A Workflow (buddy.workflow.Workflow) is deterministic, plain-Python orchestration of agents and teams. Where a Team lets an LLM decide who does what, a Workflow puts you in control: you subclass Workflow, implement a run() method, and call agents/teams in whatever order, branches, and loops your logic requires.

Version

Documents buddy-ai 2.2.0. The base class and execution model below are verified against buddy/workflow/workflow.py.

Imports

from buddy.workflow import Workflow, RunResponse, WorkflowSession

Workflow is the base class, RunResponse is the standard result object (re-exported from buddy.run.response), and WorkflowSession is the persisted session record.

Defining a workflow

Subclass Workflow and override run(). Inside run(), call agents or teams like normal Python objects and return a RunResponse.

from buddy.workflow import Workflow, RunResponse
from buddy import Agent
from buddy.models.openai import OpenAIChat


class ArticleWorkflow(Workflow):
    description = "Research a topic, then write an article."

    researcher = Agent(model=OpenAIChat(id="gpt-4o-mini"))
    writer = Agent(model=OpenAIChat(id="gpt-4o"))

    def run(self, topic: str) -> RunResponse:
        research = self.researcher.run(f"Research: {topic}")
        article = self.writer.run(f"Write an article based on:\n{research.content}")
        return RunResponse(content=article.content)


workflow = ArticleWorkflow()
result = workflow.run(topic="quantum computing")
print(result.content)

No step decorators

There is no @workflow.step, if_step, or else_step API. Control flow is ordinary Python — if, for, while, function calls — written inside run(). Branching and loops are patterns you implement, not framework primitives (see Templates).

How run() is invoked

When you subclass Workflow and define run(), the framework swaps your method for an internal run_workflow() wrapper.
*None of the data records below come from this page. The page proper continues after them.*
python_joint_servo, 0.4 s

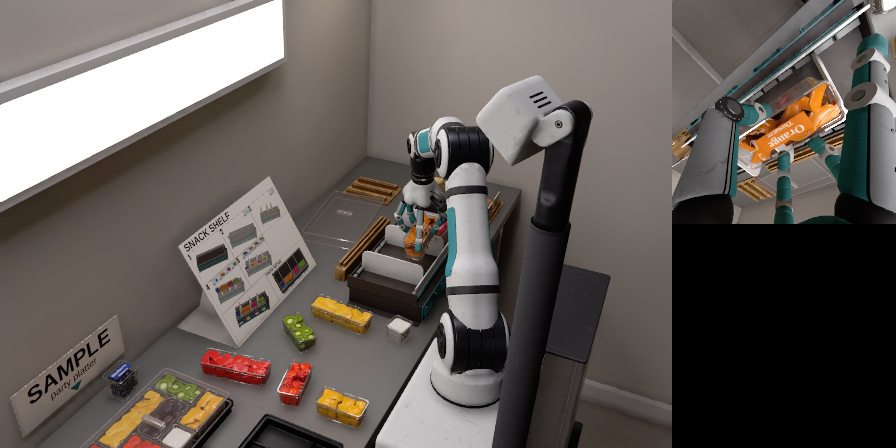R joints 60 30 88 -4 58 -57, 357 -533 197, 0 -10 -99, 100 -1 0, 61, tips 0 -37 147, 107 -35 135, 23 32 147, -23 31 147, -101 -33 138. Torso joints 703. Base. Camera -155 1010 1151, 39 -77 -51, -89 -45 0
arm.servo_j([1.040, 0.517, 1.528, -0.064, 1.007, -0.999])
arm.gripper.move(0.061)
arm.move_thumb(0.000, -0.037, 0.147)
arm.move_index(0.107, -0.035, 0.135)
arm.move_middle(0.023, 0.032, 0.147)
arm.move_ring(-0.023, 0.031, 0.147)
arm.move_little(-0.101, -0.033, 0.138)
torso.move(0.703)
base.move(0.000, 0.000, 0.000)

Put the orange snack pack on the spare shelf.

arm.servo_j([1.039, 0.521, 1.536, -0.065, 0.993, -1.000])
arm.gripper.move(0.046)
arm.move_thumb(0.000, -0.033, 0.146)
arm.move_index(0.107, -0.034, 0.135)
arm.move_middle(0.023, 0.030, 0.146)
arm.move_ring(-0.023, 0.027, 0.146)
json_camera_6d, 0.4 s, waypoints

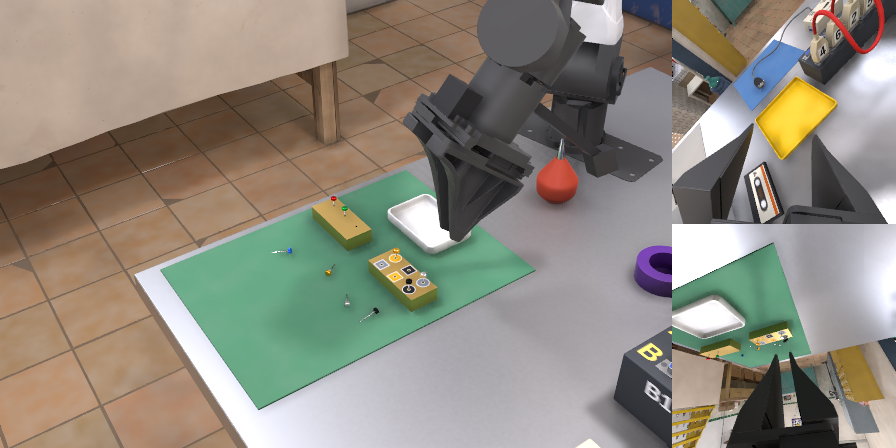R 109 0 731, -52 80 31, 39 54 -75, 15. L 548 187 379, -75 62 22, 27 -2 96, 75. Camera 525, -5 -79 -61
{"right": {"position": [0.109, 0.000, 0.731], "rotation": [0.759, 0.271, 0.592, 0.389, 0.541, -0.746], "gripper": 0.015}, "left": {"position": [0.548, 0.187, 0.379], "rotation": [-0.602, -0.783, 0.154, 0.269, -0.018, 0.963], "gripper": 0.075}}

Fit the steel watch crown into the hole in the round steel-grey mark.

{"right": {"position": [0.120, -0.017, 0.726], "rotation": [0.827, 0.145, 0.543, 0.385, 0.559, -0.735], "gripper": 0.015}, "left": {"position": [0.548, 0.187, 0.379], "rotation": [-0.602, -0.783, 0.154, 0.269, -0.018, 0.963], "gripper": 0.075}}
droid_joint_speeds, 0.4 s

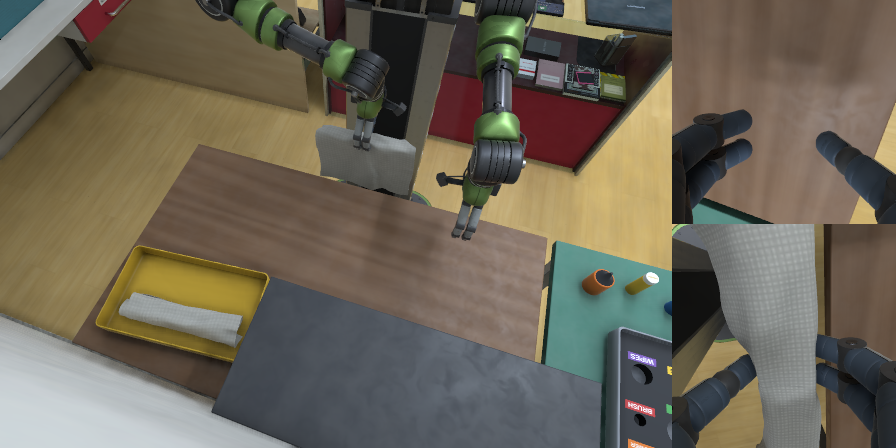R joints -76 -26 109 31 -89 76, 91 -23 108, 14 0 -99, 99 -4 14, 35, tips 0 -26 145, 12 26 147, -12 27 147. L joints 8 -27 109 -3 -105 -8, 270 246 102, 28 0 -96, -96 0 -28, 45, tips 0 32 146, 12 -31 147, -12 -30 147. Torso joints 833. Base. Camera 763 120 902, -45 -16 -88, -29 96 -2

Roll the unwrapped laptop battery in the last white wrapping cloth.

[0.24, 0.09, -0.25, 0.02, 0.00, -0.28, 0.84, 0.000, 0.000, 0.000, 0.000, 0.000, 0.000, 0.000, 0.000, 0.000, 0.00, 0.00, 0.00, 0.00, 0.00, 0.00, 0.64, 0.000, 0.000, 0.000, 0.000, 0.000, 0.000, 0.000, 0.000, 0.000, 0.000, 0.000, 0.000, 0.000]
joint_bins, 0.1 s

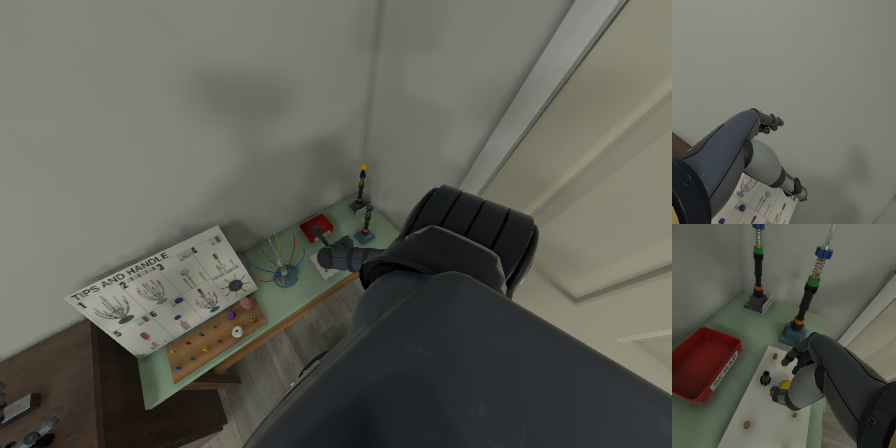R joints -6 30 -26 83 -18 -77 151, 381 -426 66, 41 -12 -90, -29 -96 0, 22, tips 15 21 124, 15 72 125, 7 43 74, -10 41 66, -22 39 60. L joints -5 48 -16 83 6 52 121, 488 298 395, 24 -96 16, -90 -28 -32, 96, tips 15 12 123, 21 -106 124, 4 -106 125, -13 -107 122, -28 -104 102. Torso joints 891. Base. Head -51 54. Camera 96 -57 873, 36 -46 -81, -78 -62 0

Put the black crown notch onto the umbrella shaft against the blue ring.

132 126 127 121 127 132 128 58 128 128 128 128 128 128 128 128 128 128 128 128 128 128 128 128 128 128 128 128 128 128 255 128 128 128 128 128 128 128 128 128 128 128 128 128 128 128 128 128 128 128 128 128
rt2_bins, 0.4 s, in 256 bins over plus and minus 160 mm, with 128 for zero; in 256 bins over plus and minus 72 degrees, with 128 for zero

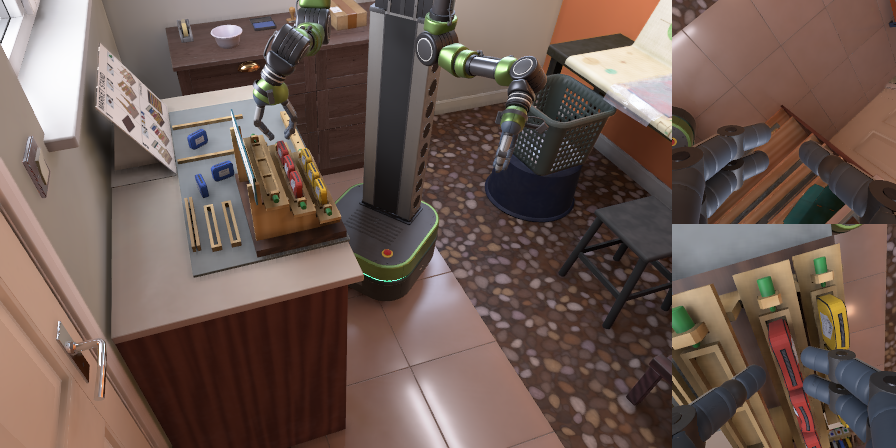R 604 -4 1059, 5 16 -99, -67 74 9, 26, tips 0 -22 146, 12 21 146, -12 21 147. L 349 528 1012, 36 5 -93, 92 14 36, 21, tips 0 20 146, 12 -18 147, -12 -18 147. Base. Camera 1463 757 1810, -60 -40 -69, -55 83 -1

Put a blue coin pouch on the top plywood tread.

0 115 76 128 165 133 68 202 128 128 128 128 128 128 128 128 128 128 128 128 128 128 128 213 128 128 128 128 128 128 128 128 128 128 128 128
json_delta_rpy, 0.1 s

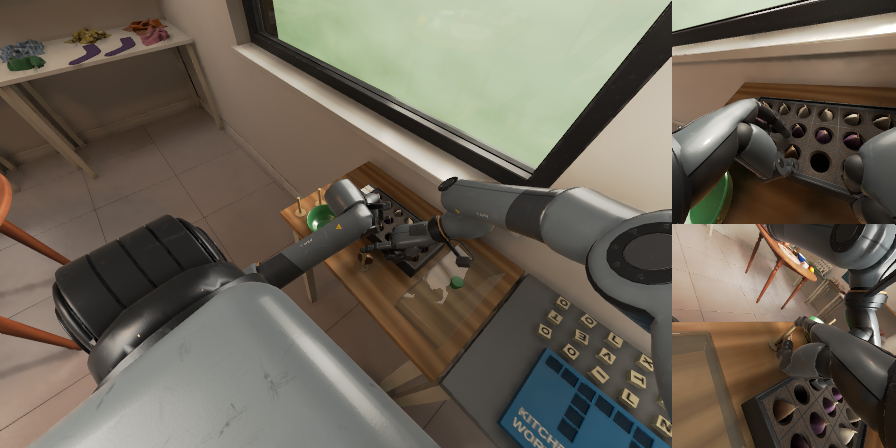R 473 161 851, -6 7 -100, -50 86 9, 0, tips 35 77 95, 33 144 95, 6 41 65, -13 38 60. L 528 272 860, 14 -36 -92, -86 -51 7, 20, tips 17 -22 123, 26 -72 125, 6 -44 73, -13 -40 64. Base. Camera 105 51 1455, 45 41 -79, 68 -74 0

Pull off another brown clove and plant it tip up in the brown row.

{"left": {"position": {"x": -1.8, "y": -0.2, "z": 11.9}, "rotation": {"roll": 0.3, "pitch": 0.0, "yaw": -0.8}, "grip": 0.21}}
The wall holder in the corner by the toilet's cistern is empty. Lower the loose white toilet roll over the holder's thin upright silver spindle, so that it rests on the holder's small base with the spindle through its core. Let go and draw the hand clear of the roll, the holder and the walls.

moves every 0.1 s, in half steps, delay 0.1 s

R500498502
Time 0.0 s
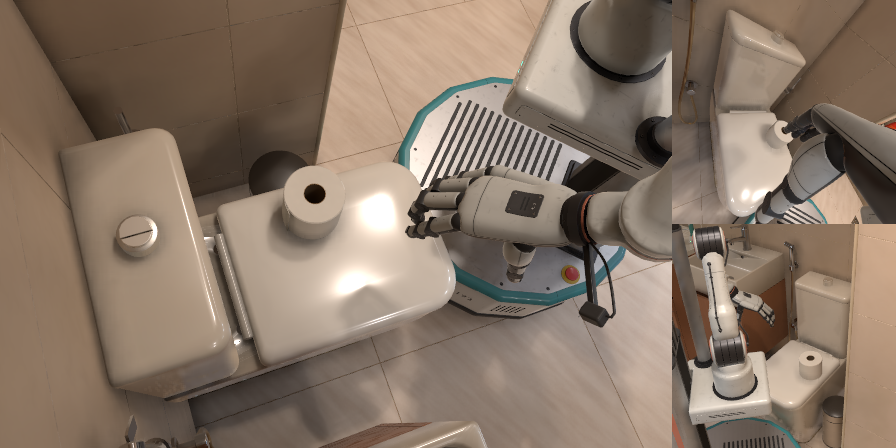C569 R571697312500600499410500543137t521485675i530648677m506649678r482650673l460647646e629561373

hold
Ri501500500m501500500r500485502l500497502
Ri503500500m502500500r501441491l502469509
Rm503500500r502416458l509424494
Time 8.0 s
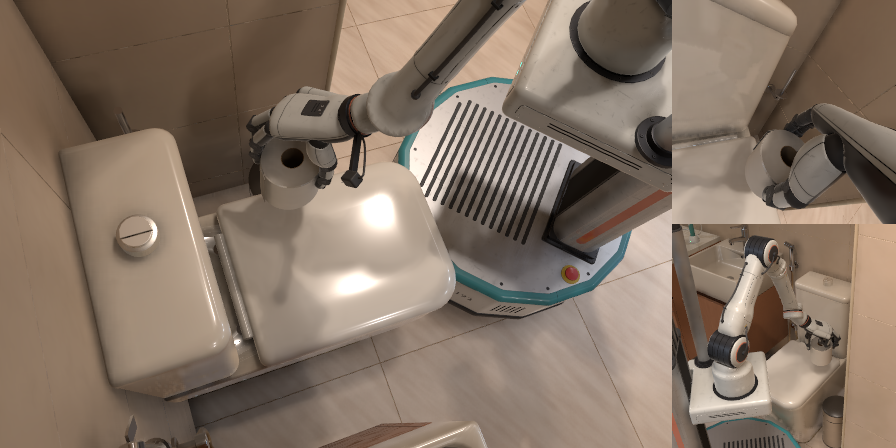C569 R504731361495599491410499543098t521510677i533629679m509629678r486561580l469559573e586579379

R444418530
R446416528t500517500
So calling workflow.run(...):

  1. Sets up the workflow/session IDs and initializes memory.
  2. Creates a fresh run_id and a RunResponse.
  3. Reads any existing session from storage.
  4. Executes your run() body.
  5. Records the run in memory and writes the session back to storage.

Your run() may either return a single RunResponse or yield a stream of events / RunResponse objects (see Execution).

Configuration

Workflow.__init__ accepts keyword arguments including name, workflow_id, description, session_id, session_name, session_state, memory, storage, extra_data, and debug_mode. All are optional — name defaults to the class name and description to the class-level description attribute.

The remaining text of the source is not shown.